For the next few days, we continued to nurse every twenty minutes, falling asleep and then waking up starving. I was a zombie. My husband would take her to let me sleep and would come back within the hour because she was too upset to console. At her first appointment, Little Miss had not gained any weight. She had lost weight at the hospital and had not moved since. Our pediatrician, who was actually my pediatrician, recommended pumping so that we could monitor her intake. We also fortified the milk to help her gain weight, as her weight loss was more concerning due to her heart defect.
I felt defeated. I had finally felt like I had gotten the hang of nursing and now I had to stop and start pumping. Pumping. The thing that involved bottles and washing parts, and a machine that made me feel like a factory cow.
The shift: 2 months
We had decided that breastfeeding was what we wanted to do, though, so we continued. And I do mean we. My husband learned how to wash my pump parts properly and helped me set up a station for all of the washing and storing in our room and bathroom. He also made sure I woke up every two hours to pump and would console Little Miss if she woke before I finished.
Now, I want to pause and say that if you have chosen to give formula some or all, there is nothing wrong with that! All that matters is that baby is fed, healthy, and happy. I never drank a drop of breast milk and I think I turned out okay-ish?
I loved giving her breastmilk. It was a point of pride for me to see how many ounces I could get - which soon became a problem.
I did not respond well to the pump. I would have to pump for 45 minutes to come close to emptying, but always had some left. That mixed with little sleep and postpartum recovery led to a strong disdain for my pump. I would hear my alarm go off and cry. I did not want to be a cow. I did not want to pump. I wanted the milk to just come out.

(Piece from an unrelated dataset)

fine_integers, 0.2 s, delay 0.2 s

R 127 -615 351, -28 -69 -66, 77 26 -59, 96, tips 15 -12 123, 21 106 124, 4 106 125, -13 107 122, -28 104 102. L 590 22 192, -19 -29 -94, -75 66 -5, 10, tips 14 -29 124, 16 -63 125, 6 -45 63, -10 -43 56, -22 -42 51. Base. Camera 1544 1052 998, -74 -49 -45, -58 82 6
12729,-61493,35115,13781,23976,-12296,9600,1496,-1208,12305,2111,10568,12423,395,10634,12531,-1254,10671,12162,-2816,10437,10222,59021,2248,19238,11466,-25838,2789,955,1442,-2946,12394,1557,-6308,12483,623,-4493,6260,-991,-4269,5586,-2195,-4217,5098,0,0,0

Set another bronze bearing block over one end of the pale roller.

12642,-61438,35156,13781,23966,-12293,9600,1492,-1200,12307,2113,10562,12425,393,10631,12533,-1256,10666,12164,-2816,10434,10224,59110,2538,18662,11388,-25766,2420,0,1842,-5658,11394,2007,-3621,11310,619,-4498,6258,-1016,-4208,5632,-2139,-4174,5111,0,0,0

At the end of the day, Little Miss was the priority. Once we could monitor her input, we could figure out what was causing her lack of weight gain. It was a week later, at her first cardiology appointment, that we discovered she had not been gaining weight because nursing was too exhausting for her. She hard to work too hard for her heart. This provided me with a new motivation. If my baby girl could not eat without my help, I sure as heck was not going to give up on her.
I continued pumping and bottle feeding, allowing her to comfort nurse after most feedings. She would suck a few times before dozing off to sleep. This comforted me because I still had those sweet nursing moments, she still felt the skin-to-skin bond and comfort of nursing, and neither of us was worried about the amount she was eating.
The now: 3 months and on
Once Little Miss had recovered from her surgery, we were able to return to exclusive nursing. I still pump a couple of times a day to keep my supply up and for my own comfort. We offer her a bottle when she needs it, otherwise, I use the extra milk to make her baby food. Once we shift to baby-led weaning, we will begin storing the milk or making teething popsicles with it.
Breastfeeding has been one of the most challenging obstacles I have had to overcome in my journey of motherhood so far. It was something I thought would be so natural that was a huge learning curve. Sure, there are times that I wish growth spurts didn't involve my boobs, but most of the time, there is nothing sweeter or cuter than the look she gives me that says "thank you, mama".
If you are struggling in your breastfeeding journey, I encourage you to reach out to the women in your life who have been through it. If you decide it isn't for you, just remember, you know your baby. You are their mother. As long as your baby is happy, healthy, and fed, you have done your job, mama.
I am here for you. I believe in you.